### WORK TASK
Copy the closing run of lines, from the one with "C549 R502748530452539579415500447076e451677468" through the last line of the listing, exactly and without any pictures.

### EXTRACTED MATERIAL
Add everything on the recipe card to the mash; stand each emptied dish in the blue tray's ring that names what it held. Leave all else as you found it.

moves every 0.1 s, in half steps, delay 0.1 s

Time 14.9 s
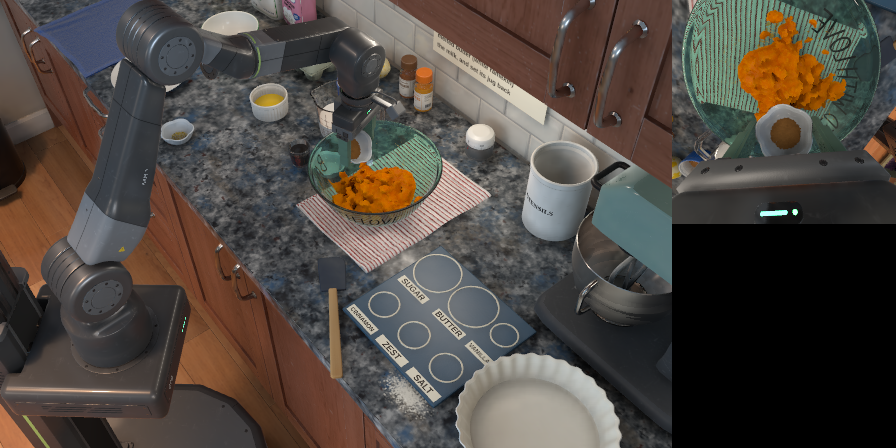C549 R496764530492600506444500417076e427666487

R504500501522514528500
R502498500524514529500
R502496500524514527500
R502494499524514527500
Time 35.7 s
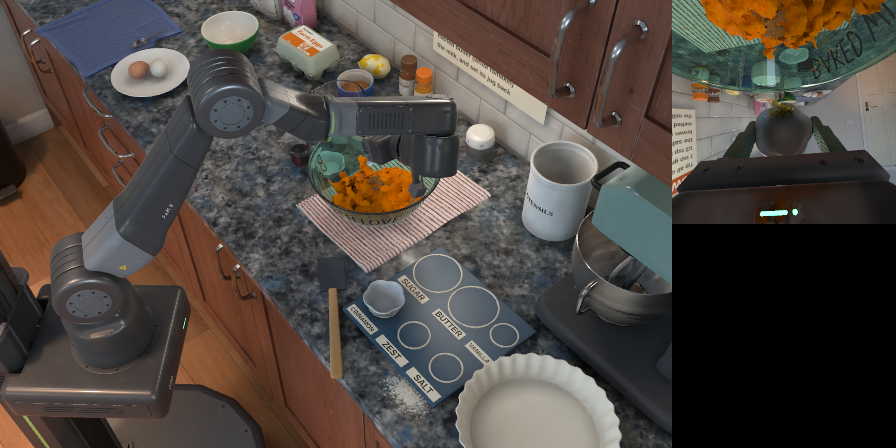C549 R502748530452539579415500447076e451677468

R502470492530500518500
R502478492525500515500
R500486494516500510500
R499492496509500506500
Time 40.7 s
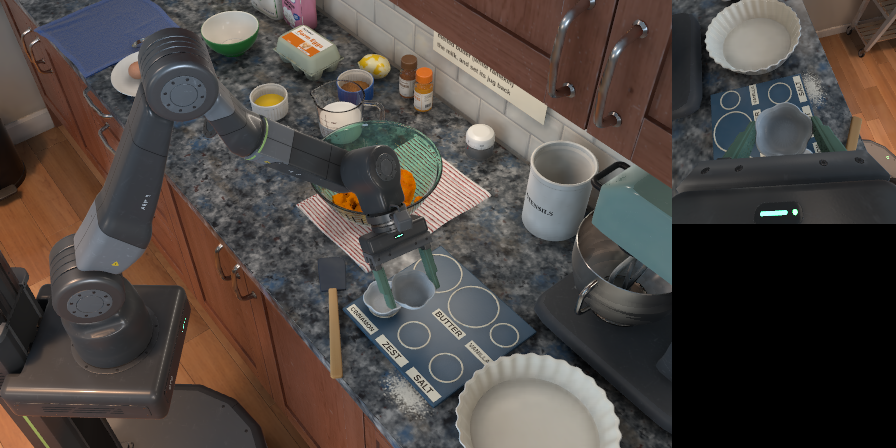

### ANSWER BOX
C549 R502748530452539579415500447076e451677468

R502470492530500518500
R502478492525500515500
R500486494516500510500
R499492496509500506500
Time 40.7 s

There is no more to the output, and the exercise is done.